Grainger hesitated, then shrugged. He had gone out the previous afternoon for a late, long lunch with some of the men at the office. He had got to his apartment after four. He had taken a nap. At about six, he had telephoned Celia and suggested dinner, been told she had been out all afternoon and now wanted to rest for the party. He had loafed around the apartment for a time, gone out to dinner, returned and changed. “I picked Miss Kirkhill up at the Chatham and came here,” he said. “We planned that when I called her.”

He looked at Weigand.

“And,” he said, “I was alone, didn't see anybody, pr-probably wasn't seen by anybody, except a waitress who wouldn't remember.”

His tone was a little combative, but Weigand did not appear to notice it. He merely said, “Right.” He said, generally, to all of them, “Thank you.” He recapitulated.

“None of you, then, has any idea why Senator Kirkhill was dressed as he was, was where he was,” he said. “None of you knew he had a weak heart. None of you saw him in New York yesterday afternoon or evening.” He looked at Freddie and nodded. “Barring the chance you saw him, Mrs. Haven,” he said. “None of you saw him to speak to, to get anything which will help now.”

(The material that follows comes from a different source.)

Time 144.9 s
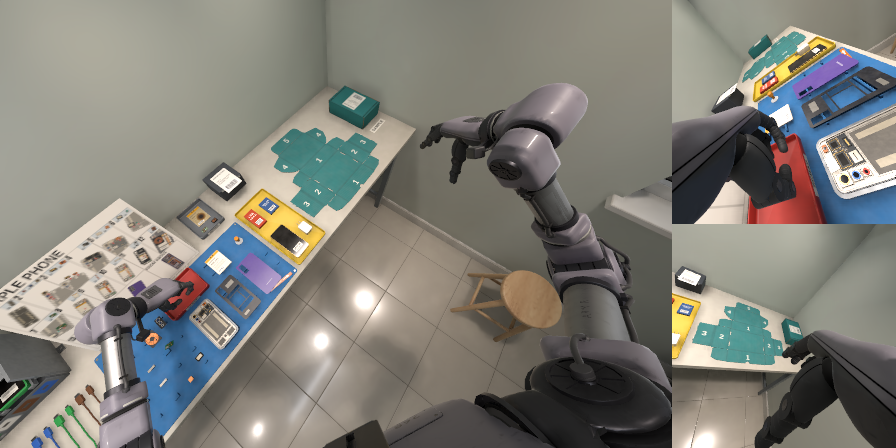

He looked around. They looked at him and nobody said anything.

“Then—” Weigand began, and interrupted himself. It was as if, belatedly, he had thought of something of little importance. “By the way,” he said, “does any of you know a man named Smiley. Arthur Smiley?” He looked around again, and got no answer. He did not appear to be surprised. “A private detective,” Weigand said. “An investigator. He has a partner, a man named Briggs. Harry Briggs?” He seemed to feel that this might prompt a memory. He waited again. He seemed very patient, Freddie thought, very—

Harry,
she thought, then. The man who was here said something about “Harry.” He had said to her father, in his buttery voice, something like amusement in his buttery voice, that Harry wasn't he—“Harry ain't me.” That was what he had said. Then the man who had come to see her father was the man called “Smiley.” A private detective, an investigator—a soft, buttery man, with a kind of oily assurance in his voice, a kind of gloating; with a kind of assurance, too, in his manner; a kind of confidence that he could enter an apartment,
this
apartment, when he chose, say what he chose. The turmoil in her mind would show in her face. She tried to pull a shade, an expressionless shade, over her face. But instead she found that she was looking at her father, that her eyes were demanding something of her father, some explanation.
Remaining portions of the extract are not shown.